5. Handling Large-Scale Data (MapReduce, BigTable)

Definition:

Handling large-scale data involves processing and storing massive datasets efficiently using distributed systems.

Key Concepts:

  1. MapReduce:
    • A programming model for processing large datasets in parallel across a distributed cluster.
    • Consists of two phases: Map (process data) and Reduce (aggregate results).
  2. BigTable:
    • A distributed storage system for managing structured data at scale.
    • Uses a sparse, distributed, and persistent multi-dimensional sorted map.

Use Cases:

  • Batch processing of large datasets (e.g., log analysis, ETL).
  • Storing and querying massive structured data (e.g., web indexing).

Tools:

  • Hadoop (MapReduce), Google BigTable, Apache HBase.

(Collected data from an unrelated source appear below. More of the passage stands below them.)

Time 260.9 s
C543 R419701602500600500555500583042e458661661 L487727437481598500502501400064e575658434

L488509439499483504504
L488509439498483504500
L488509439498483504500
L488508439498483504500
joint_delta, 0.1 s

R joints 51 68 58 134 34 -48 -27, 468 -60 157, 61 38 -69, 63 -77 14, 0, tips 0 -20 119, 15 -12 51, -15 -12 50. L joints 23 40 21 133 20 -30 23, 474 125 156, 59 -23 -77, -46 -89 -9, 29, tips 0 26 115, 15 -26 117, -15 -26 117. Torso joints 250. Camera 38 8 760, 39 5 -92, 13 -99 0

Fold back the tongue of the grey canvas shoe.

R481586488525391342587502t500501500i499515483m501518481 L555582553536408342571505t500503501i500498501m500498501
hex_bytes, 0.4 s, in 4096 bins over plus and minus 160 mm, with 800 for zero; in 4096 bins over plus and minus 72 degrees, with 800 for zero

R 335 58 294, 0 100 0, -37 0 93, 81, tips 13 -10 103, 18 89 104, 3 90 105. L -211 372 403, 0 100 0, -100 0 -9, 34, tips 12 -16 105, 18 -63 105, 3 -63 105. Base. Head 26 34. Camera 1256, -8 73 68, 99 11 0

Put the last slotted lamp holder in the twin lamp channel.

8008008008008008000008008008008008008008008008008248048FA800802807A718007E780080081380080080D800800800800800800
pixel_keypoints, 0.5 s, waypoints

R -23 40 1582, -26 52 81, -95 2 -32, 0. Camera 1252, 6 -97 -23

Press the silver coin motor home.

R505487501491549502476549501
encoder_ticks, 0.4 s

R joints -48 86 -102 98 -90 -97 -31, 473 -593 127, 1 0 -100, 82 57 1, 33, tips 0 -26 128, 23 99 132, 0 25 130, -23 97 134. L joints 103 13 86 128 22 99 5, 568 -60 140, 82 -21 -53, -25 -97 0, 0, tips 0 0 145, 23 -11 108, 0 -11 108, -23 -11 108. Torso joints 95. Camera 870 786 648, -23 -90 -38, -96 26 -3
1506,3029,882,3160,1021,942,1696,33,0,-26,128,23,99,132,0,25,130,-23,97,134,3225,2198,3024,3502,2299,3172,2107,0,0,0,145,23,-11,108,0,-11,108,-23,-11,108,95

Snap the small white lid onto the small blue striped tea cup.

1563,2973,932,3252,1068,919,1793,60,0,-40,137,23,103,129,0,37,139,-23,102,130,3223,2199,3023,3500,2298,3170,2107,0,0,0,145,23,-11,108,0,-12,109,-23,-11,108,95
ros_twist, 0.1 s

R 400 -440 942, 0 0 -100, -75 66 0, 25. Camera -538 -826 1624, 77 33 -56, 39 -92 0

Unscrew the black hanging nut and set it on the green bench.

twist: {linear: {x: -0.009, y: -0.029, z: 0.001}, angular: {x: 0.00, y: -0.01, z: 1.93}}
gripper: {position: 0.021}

Interview Response Script:

Interviewer: “How would you process and store large-scale data in a distributed system?”

You:
“To handle large-scale data, I’d use a combination of MapReduce for processing and BigTable for storage.

Here’s my approach:

  1. MapReduce:

    • For batch processing (e.g., log analysis), I’d use the MapReduce model.
    • The Map phase processes data in parallel, and the Reduce phase aggregates the results.
    • I’d use Hadoop to implement MapReduce on a distributed cluster.
  2. BigTable:

    • For storing massive structured data (e.g., web indexing), I’d use BigTable or its open-source equivalent, HBase.
    • BigTable organizes data into rows, columns, and timestamps, allowing efficient querying.
  3. Scalability:

    • Both MapReduce and BigTable are designed to scale horizontally across thousands of nodes.

Trade-offs:

  • MapReduce is efficient for batch processing but not suitable for real-time processing.
  • BigTable provides low-latency access but requires careful schema design.

Tools:

  • Hadoop for MapReduce.
  • HBase for BigTable-like storage.

This design ensures efficient processing and storage of large-scale data in a distributed system.”